DETROIT — Because the Red Wings always seemed to be trailing this month, losing 11 of their last 14 games, it was hard to remember that the team has done quality work holding a lead when they took one into the third period.



Before this game, they were 15-0-2 at home when they had a lead in the final 20 minutes of regulation.

That was important Saturday as they held a 2-1 lead for almost 40 minutes to beat the Boston Bruins in a game that the Red Wings absolutely had to win.  The Bruins, who dumped top players at the NHL trade deadline to move into a rebuilding mode, have lost eight in a row. Had the Red Wings lost this game it may have signalled the end of their playoff hopes.

“The games are just getting tighter and tighter towards the end of the year,”  Detroit forward Lucas Raymond said. “Gotta be able to lock games down and, you know, not just rely on offense. And I think today is a good example of that. It’s a big win in a lot of different areas and something to build off of coming into the next game.”

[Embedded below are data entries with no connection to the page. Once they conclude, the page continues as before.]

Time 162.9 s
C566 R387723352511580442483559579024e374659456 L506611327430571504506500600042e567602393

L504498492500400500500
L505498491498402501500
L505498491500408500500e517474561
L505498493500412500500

The game is a blueprint for how the Red Wings need to play over their last nine games to have any chance of earning the final Eastern Conference wildcard spot. Depending upon the outcome of the New York Rangers-San Jose Sharks game, Detroit will be either one point or three points out of a wildcard place.

In addition to tighter defense, the blueprint included leak-proof goaltending by Cam Talbot who had to come up with a key save against Casey Mittlestadt in the closing seconds to preserve the win.

Game-Saving Stop

The replays showed Talbot looking around traffic in front to get in position to glove Mittlestadt’s shot from a few feet away.

“I knew that he was there,” Talbot said. “I knew when I took my awareness that there’s a guy off to the back door and I saw the scramble in front and I knew that he hadn’t really moved. So when the puck squirted that way, I knew that it was going to be a bang bang play…Just kind of tried to throw everything I could to that side of the net and got my sight line at the last second. Sometimes you got to get lucky.”

Slaying the Demons

Of course, the Red Wings played stingy defense against a struggling team Saturday, and their next game Tuesday will be on the road against a St. Louis Blues team that has won nine in a row.

When you change coaches mid-season, as the Red Wings did, part of the new coach’s job is building up the team’s confidence. Games like this one help.

“We tried to build it back up,” McLellan said. “And I think we did a good job of that. Now you get deeper into your season, you’re pressing for playoffs, and you’re not winning as much. There’s always a seed of doubt that goes into your mind, players, staff, whoever it is. But those are the demons we have to fight off a little bit. And there’s times we have trouble doing that. There’s other times we can push our way through.”